Stash your half of assets now.
Anonymous
You only live once. Every day is a purchase you can't get a refund on
Anonymous
Anonymous wrote:
Anonymous wrote:Community college pays like 10k/class...


My husband teaches an advanced engineering class at a university nesr here it's around 5k for the class. It's more a hobby than anything. His full time employer supports it because it's a recruiting benefit for them.
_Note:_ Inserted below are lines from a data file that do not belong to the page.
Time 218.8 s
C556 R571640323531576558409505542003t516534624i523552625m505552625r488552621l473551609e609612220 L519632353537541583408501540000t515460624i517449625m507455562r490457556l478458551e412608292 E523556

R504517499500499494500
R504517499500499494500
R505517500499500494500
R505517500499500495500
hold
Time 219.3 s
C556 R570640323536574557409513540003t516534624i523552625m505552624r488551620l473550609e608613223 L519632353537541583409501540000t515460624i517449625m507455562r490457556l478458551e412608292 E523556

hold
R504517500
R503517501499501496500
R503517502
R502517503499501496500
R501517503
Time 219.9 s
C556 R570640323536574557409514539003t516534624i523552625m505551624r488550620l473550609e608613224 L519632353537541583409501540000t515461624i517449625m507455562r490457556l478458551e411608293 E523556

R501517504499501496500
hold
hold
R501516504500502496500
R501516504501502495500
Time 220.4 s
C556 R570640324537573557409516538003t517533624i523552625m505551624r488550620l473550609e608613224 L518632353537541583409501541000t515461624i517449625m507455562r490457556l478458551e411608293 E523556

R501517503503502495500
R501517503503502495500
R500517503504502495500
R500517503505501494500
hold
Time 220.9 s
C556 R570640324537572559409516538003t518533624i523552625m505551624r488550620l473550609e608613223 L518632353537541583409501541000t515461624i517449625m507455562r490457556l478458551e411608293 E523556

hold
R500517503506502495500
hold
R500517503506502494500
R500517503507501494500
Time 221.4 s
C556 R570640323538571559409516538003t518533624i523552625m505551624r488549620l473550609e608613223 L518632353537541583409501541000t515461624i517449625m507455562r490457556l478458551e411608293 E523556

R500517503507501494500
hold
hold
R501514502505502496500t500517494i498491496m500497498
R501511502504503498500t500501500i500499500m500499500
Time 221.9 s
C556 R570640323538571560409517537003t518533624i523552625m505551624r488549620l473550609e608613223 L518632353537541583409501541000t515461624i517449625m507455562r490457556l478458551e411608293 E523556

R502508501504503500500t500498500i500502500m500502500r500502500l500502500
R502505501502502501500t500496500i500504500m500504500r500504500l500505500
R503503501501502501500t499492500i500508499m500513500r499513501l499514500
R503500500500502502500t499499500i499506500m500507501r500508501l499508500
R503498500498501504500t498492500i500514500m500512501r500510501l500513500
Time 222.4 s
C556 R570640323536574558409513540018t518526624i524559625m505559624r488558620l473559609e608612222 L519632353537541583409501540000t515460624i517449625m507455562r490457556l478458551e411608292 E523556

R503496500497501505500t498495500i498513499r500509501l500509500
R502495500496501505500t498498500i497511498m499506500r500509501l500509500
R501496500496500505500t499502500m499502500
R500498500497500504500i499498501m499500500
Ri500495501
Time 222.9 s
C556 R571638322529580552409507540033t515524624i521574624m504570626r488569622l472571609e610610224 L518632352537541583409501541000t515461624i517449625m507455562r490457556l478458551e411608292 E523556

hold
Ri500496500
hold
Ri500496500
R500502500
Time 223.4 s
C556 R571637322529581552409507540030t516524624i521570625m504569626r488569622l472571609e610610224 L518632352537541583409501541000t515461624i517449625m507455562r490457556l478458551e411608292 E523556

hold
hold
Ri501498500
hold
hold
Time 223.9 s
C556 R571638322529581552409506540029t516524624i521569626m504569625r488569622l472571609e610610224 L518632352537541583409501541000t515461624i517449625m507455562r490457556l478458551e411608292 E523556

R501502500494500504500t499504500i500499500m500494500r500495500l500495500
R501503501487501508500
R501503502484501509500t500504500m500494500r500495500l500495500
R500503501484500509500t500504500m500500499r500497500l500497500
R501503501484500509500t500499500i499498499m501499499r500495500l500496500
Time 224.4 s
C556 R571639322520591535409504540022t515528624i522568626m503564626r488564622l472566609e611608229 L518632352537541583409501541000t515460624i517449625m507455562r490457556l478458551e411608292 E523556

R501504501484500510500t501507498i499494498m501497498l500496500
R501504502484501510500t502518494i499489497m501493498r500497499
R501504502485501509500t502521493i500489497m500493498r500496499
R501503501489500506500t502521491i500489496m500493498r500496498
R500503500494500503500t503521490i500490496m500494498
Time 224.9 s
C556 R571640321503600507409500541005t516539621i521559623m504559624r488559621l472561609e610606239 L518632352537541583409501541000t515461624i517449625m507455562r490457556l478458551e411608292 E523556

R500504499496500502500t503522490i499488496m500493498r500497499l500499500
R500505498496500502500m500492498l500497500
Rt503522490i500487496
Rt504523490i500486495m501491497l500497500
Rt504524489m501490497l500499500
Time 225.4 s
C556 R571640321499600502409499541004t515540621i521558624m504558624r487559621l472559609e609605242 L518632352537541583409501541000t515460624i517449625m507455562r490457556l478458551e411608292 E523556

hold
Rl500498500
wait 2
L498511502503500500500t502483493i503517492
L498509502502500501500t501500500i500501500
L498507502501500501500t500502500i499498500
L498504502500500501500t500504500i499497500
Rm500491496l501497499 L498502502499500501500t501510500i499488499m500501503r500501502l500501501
If it's autopilot curriculum with no grading duties, $5k/semester isn't bad.
Anonymous
Anonymous wrote:You only live once. Every day is a purchase you can't get a refund on


That's fine is this were a stable full-time job for 105k, but the numbers aren't adding up because "teach a couple of classes" sounds like adjunct, which is no benefits and you can be dropped at the last minute. OP hasn't answered what she earns and if she can provide insurance.
Anonymous
Anonymous wrote:
Anonymous wrote:
Anonymous wrote:Community college pays like 10k/class...


My husband teaches an advanced engineering class at a university nesr here it's around 5k for the class. It's more a hobby than anything. His full time employer supports it because it's a recruiting benefit for them.


If it's autopilot curriculum with no grading duties, $5k/semester isn't bad.


Why wouldn't there be grading? Plus, nowadays you have to put everything online, enter grades and attendance, send out periodic warnings to students who are in danger of failing, etc. It's like the onus is on the professor to make the kids pass.